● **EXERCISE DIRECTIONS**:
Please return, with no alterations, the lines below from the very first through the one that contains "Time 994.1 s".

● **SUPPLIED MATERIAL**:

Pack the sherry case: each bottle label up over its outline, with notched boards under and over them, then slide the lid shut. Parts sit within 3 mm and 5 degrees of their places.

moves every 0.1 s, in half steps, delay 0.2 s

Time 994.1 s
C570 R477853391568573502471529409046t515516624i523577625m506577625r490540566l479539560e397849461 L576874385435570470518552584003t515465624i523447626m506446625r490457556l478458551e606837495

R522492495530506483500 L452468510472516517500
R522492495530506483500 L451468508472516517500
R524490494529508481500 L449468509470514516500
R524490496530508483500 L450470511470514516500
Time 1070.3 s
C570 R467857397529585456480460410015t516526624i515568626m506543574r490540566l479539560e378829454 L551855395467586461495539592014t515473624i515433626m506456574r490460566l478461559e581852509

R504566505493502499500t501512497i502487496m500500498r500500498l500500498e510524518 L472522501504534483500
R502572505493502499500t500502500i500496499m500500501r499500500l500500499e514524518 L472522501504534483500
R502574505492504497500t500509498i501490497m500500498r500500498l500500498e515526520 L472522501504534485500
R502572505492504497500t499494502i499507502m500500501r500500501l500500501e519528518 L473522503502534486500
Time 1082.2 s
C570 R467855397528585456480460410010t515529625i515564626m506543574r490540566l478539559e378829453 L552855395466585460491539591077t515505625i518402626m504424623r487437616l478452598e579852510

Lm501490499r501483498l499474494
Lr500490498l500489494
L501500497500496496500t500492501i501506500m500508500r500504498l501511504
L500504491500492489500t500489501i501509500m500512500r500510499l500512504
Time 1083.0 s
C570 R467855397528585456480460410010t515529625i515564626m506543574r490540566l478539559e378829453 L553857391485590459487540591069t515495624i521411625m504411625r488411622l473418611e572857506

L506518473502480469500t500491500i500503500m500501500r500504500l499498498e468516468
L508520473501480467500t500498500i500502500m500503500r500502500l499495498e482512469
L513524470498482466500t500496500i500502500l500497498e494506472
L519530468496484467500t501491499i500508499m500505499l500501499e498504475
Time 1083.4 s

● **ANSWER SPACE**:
Pack the sherry case: each bottle label up over its outline, with notched boards under and over them, then slide the lid shut. Parts sit within 3 mm and 5 degrees of their places.

moves every 0.1 s, in half steps, delay 0.2 s

Time 994.1 s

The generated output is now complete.